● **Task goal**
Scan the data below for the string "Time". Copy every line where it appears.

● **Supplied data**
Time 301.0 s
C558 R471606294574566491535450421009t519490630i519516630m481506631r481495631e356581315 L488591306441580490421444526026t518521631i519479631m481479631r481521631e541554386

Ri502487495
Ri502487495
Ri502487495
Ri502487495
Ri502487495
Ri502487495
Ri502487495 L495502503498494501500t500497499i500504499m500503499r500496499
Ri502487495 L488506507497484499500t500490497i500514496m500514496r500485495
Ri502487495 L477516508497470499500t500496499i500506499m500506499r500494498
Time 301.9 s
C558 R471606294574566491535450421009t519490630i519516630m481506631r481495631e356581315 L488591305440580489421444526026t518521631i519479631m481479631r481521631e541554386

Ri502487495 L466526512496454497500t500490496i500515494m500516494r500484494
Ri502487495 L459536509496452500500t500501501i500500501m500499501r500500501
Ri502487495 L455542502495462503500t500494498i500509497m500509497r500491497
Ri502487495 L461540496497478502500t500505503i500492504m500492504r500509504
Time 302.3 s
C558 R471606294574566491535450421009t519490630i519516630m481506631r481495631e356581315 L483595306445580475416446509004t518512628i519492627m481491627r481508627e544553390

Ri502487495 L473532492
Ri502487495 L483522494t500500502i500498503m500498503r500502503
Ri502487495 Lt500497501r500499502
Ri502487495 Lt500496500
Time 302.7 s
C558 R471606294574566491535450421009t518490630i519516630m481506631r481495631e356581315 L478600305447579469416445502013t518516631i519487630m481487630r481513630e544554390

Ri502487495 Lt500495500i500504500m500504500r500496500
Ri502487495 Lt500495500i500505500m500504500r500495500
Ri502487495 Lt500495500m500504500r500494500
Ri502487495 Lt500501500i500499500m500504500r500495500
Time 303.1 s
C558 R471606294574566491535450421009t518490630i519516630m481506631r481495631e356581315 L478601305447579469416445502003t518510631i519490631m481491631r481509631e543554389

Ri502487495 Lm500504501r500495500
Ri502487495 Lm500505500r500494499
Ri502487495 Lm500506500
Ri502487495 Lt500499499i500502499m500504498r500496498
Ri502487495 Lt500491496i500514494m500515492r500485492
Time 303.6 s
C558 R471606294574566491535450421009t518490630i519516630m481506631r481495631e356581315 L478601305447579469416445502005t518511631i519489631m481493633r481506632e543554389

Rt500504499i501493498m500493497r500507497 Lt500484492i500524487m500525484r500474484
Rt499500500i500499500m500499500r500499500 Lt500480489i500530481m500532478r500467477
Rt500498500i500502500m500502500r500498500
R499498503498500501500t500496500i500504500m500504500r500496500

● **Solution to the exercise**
Time 301.0 s
Time 301.9 s
Time 302.3 s
Time 302.7 s
Time 303.1 s
Time 303.6 s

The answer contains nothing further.